Systematic strategies adrift as major trends slow/shift, LS Equity and Activist outpacing the S&P 500 in 2015

The hedge fund industry produced an aggregate return of 0.35% in May, lifting YTD returns to +3.36%, compared to the S&P 500 which increased +1.29% in May and is +3.24% YTD.

Managed futures funds posted their second consecutive monthly loss in May, falling -0.23%. The strategy’s two-month draw down comes after a five-month string of gains which saw the universe produce cumulative returns of nearly six percent. A strong USD and declining oil prices, the two major and dominant trends likely adding to prior gains, have both since been on hold. The universe is no longer among the leading performers for 2015.

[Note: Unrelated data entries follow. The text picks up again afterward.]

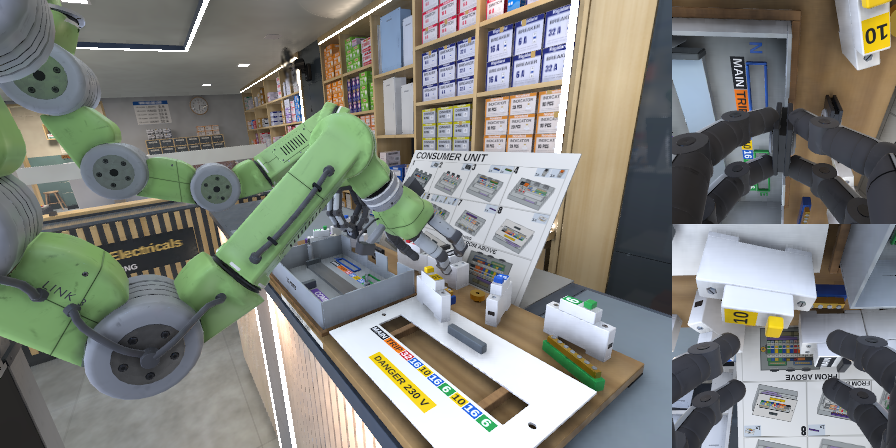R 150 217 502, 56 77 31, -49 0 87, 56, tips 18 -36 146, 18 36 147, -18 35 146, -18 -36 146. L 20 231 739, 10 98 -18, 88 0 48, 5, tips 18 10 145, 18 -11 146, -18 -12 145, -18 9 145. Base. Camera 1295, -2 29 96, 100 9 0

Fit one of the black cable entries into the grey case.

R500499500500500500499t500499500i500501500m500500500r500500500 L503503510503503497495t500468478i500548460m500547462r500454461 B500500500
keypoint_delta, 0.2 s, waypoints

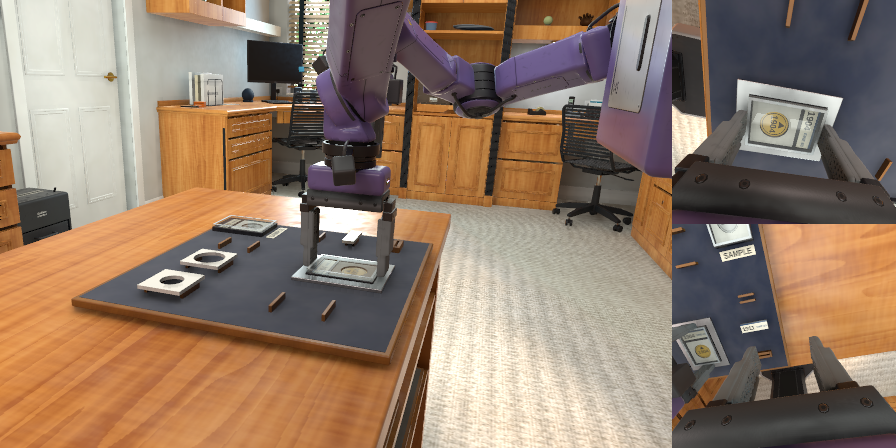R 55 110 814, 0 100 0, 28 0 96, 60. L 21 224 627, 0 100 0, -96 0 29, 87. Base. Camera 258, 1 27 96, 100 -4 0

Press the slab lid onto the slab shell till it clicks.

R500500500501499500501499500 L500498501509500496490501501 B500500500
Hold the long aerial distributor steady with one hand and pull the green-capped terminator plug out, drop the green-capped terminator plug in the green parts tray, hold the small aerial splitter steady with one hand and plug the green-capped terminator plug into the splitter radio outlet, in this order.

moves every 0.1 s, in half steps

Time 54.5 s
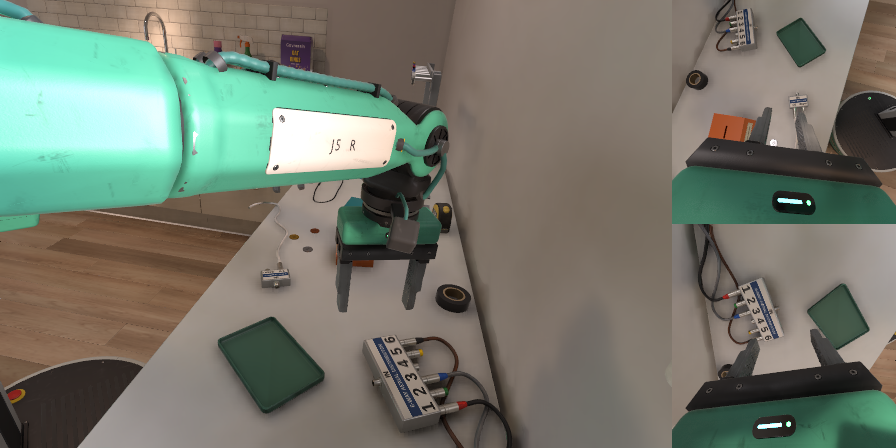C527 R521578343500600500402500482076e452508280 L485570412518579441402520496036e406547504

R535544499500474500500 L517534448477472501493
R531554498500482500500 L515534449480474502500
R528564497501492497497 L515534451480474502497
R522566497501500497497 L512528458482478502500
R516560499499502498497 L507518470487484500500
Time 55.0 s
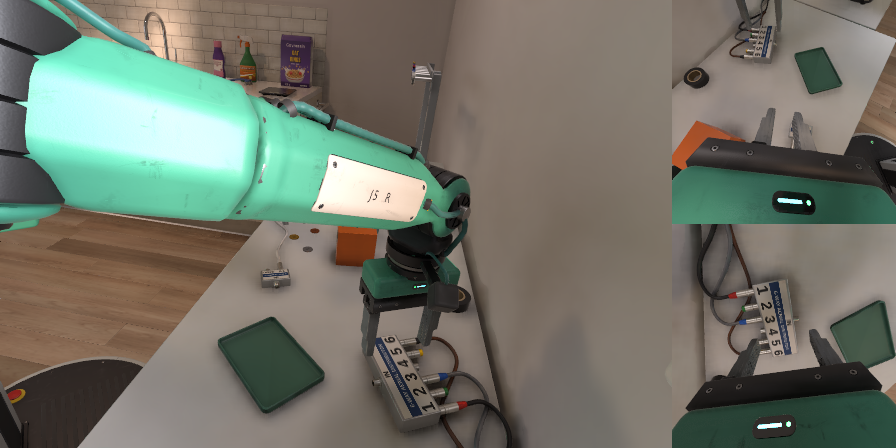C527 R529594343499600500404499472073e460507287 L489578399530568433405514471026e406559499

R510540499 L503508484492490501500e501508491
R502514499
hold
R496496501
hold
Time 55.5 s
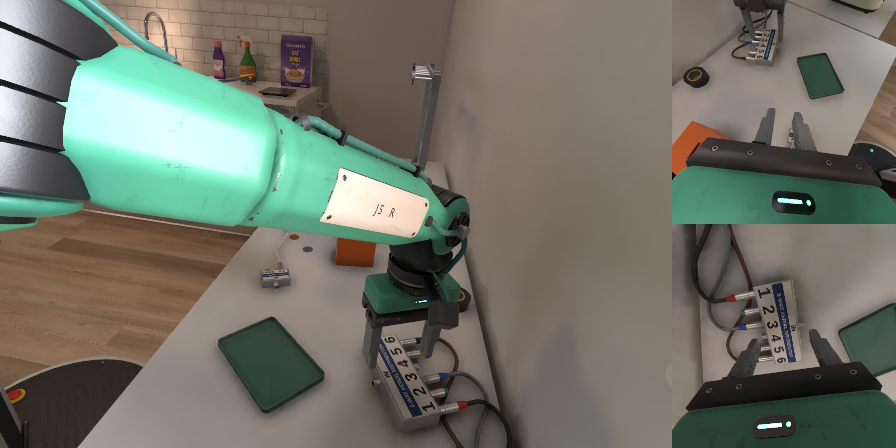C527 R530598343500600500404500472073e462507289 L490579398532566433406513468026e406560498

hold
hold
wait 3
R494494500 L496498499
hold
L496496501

Large managed futures strategies, which have been the primary beneficiaries of investor interest returning to the segment in 2015, posted smaller declines than their smaller peers in May. Returns from funds with >$1 billion in AUM were -0.06% during the month, while smaller managers declined -0.14%. While not a large difference, this is a reversal of the breakdown of April’s declines where large managed futures funds produced much larger losses. However, they also produced much higher gains when the currency and commodity price trends were at their strongest.

Global macro hedge funds remain near flat in May

Global macro funds also appeared effected by the pause in currency and commodity trends in May, but were able to remain near flat, +0.05% during the month. Similar to their managed futures peers, large macro funds seemed more apt at altering positions in the shifting environment and were able to outperform smaller macro funds during the month, +0.17% and -0.01%, respectively.

Hedge Funds Returns

Activist funds have had a decent four-month stretch after a difficult start to 2015 and returned +1.12% in May. Since February, the activist hedge fund universe has produced average returns of +6.02% , leaving them +3.38% for the year, slightly outperforming the S&P 500.

The volatility of returns from credit strategies has died down since the turn of the year, but returns remain mixed and losses apparent. The largest losses in May came from funds focused on sovereign debt and European credits. The rapid reversal and rise of German bund, and corporate credit yields across Europe, have likely played a role in credit strategies’ mixed returns. Despite losses, investors have continued to allocate to credit strategies in 2015, showing confidence in the level of opportunities being created around the world.

Hedge Funds Returns

Emerging markets continue to provide a diverse set opportunities for hedge funds. China-focused funds are up nearly 26% YTD, while Brazil funds are down more than 13%. Russia has been extremely volatile, impacted by commodity and geopolitical risks, but funds in the region are up nearly 26% as well.